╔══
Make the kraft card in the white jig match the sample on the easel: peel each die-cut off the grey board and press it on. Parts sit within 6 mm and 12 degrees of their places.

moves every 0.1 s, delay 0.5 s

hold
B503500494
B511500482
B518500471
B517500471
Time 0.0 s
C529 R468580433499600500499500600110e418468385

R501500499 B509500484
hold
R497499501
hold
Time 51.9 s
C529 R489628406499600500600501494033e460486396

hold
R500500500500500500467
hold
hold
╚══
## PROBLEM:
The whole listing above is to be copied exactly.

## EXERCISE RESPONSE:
Make the kraft card in the white jig match the sample on the easel: peel each die-cut off the grey board and press it on. Parts sit within 6 mm and 12 degrees of their places.

moves every 0.1 s, delay 0.5 s

hold
B503500494
B511500482
B518500471
B517500471
Time 0.0 s
C529 R468580433499600500499500600110e418468385

R501500499 B509500484
hold
R497499501
hold
Time 51.9 s
C529 R489628406499600500600501494033e460486396

hold
R500500500500500500467
hold
hold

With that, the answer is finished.